Track 2 production checklist
- ☐ Offline ingest separated from online query API
- ☐ Stable doc_id and chunk_id with policy version in hash
- ☐ Incremental sync with hash/etag; stale chunk deletion
- ☐ Blue/green or pointer-flip index versioning
- ☐ Source ACLs copied to chunk metadata; filtered retrieval
- ☐ Hybrid + rerank (or documented exception) on query path
- ☐ Advanced pattern chosen from matrix with eval evidence
- ☐ Ingest + retrieval metrics dashboards and alerts
- ☐ Golden document CI on chunk/embed changes
- ☐ Runbook: connector auth failure, embed rate limit, rollback collection
You now have the RAG stack: retrieval strategies, advanced patterns (GraphRAG, Self-RAG, CRAG, RAPTOR), and ingestion engineering. Track 3 shifts to prompt and context engineering—how you assemble retrieved chunks into reliable instructions without injection and context bloat.

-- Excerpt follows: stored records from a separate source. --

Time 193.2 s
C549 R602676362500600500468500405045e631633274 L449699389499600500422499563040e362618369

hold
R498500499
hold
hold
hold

Track 2 complete when stale docs index within your published SLA, unauthorized retrieval is impossible by construction, and you can roll back an bad embed deploy in under 15 minutes.
Teams that skip ingest observability debug retrieval in production for weeks—when the root cause was broken incremental sync after a credential rotation.
Before Track 3, audit that no ingest logs write full document bodies for confidential classification—log ids and hashes only.